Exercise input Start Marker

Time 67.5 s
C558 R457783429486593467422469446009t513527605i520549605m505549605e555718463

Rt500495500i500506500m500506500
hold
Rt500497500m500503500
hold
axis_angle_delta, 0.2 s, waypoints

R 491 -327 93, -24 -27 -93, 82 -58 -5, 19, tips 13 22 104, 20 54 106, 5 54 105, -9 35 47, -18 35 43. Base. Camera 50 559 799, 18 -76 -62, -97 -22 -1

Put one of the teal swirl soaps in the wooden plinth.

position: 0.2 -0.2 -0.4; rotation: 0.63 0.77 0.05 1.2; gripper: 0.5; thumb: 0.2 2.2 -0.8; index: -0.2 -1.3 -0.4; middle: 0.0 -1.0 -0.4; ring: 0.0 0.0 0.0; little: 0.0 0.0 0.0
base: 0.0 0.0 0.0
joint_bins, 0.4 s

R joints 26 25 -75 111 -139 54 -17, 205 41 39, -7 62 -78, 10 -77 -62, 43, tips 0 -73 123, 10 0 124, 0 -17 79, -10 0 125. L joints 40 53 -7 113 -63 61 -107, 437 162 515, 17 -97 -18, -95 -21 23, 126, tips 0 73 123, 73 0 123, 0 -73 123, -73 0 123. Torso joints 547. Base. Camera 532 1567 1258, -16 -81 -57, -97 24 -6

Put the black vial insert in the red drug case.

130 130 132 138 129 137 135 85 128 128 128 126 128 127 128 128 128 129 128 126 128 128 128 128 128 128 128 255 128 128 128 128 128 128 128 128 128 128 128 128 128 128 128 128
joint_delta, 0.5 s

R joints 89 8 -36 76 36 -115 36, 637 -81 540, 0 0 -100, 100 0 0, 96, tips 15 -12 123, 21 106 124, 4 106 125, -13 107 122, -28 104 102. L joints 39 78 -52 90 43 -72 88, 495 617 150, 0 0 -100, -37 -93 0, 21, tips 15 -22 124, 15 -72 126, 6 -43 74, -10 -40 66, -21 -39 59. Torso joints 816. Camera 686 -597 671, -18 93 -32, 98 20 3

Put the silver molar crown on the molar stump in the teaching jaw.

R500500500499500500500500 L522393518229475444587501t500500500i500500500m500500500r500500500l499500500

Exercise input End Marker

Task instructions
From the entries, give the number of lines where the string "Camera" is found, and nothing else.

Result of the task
3